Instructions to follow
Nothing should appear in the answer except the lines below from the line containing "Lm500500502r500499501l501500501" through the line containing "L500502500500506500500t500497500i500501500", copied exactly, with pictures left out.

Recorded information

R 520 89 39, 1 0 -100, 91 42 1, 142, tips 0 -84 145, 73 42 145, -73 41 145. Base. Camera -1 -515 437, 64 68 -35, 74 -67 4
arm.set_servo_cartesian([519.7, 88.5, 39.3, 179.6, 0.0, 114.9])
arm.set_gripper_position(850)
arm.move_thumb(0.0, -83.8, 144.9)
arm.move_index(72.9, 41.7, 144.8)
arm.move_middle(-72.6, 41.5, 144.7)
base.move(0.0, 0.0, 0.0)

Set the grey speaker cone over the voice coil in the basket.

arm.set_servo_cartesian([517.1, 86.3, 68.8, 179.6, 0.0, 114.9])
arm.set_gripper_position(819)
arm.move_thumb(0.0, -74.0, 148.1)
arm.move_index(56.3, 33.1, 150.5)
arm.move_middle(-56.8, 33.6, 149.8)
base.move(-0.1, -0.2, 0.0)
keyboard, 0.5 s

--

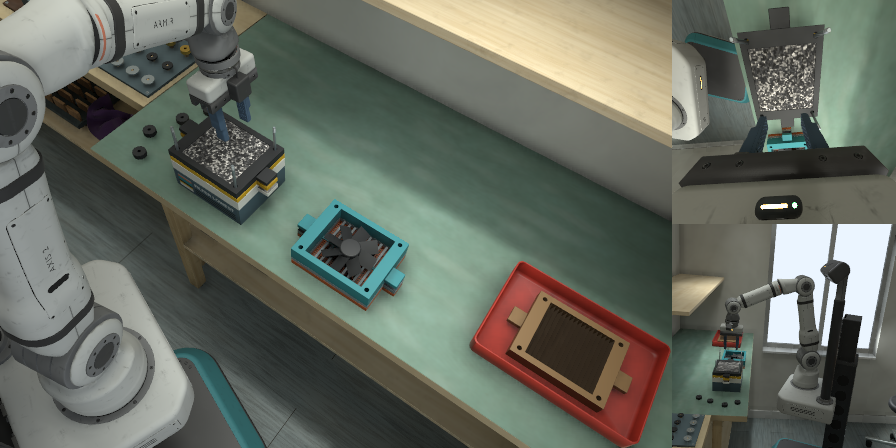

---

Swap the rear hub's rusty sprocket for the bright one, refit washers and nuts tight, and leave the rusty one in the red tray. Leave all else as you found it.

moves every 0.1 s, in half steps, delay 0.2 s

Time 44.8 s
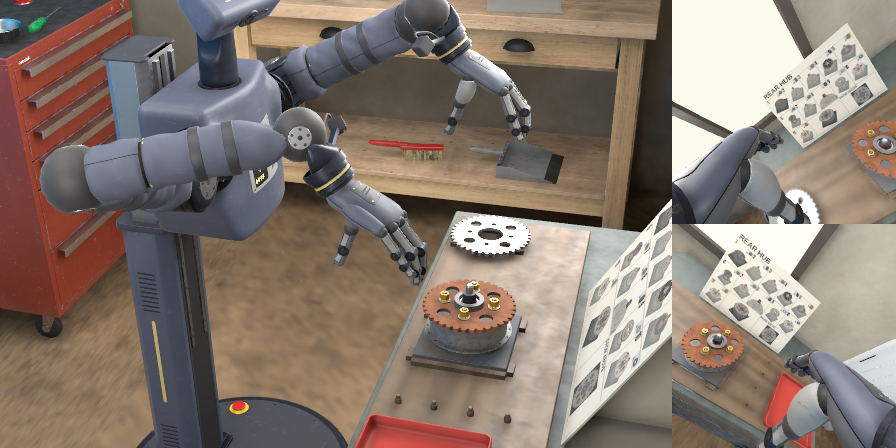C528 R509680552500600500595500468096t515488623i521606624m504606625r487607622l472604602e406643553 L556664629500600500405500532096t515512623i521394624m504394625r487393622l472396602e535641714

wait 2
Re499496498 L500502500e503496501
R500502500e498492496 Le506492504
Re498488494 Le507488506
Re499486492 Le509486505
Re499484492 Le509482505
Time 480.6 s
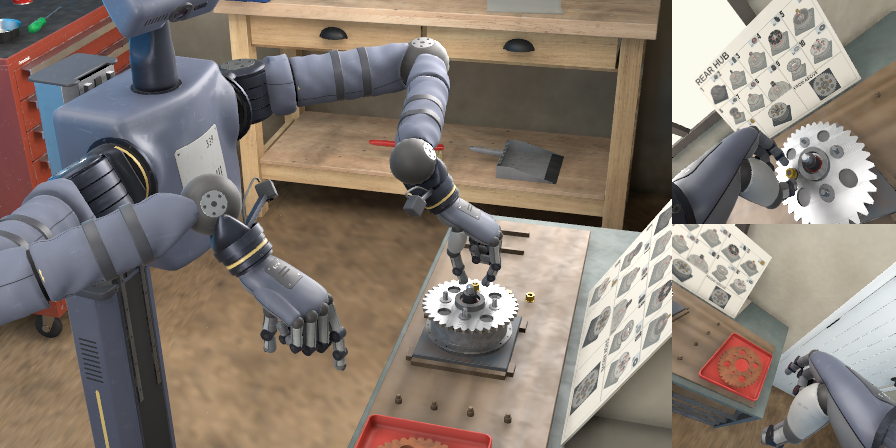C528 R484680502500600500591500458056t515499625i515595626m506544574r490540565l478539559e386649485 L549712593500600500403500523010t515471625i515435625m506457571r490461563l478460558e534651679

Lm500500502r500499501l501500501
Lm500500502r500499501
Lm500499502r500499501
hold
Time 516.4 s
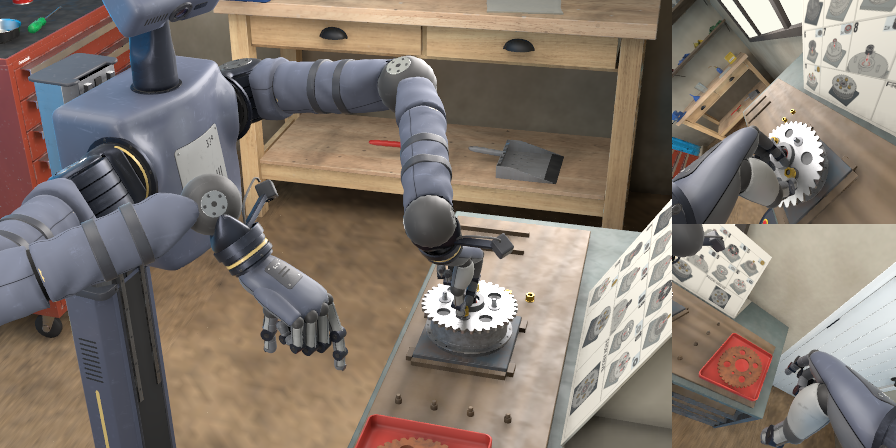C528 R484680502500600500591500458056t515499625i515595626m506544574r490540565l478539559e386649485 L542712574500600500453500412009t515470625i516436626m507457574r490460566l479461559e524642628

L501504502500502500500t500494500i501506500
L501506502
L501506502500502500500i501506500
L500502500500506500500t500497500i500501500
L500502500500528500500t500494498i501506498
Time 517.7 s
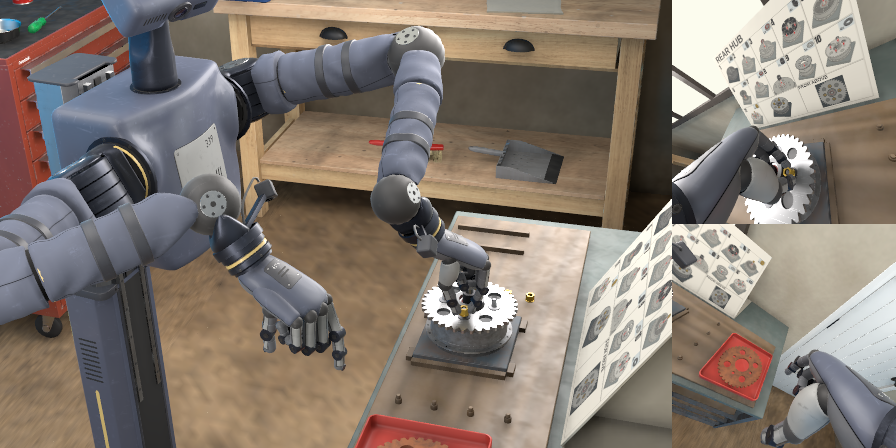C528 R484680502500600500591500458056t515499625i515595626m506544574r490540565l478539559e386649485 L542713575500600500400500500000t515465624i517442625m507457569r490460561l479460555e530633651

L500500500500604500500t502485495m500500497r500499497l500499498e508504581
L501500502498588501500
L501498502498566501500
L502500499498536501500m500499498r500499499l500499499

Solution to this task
Lm500500502r500499501l501500501
Lm500500502r500499501
Lm500499502r500499501
hold
Time 516.4 s
C528 R484680502500600500591500458056t515499625i515595626m506544574r490540565l478539559e386649485 L542712574500600500453500412009t515470625i516436626m507457574r490460566l479461559e524642628

L501504502500502500500t500494500i501506500
L501506502
L501506502500502500500i501506500
L500502500500506500500t500497500i500501500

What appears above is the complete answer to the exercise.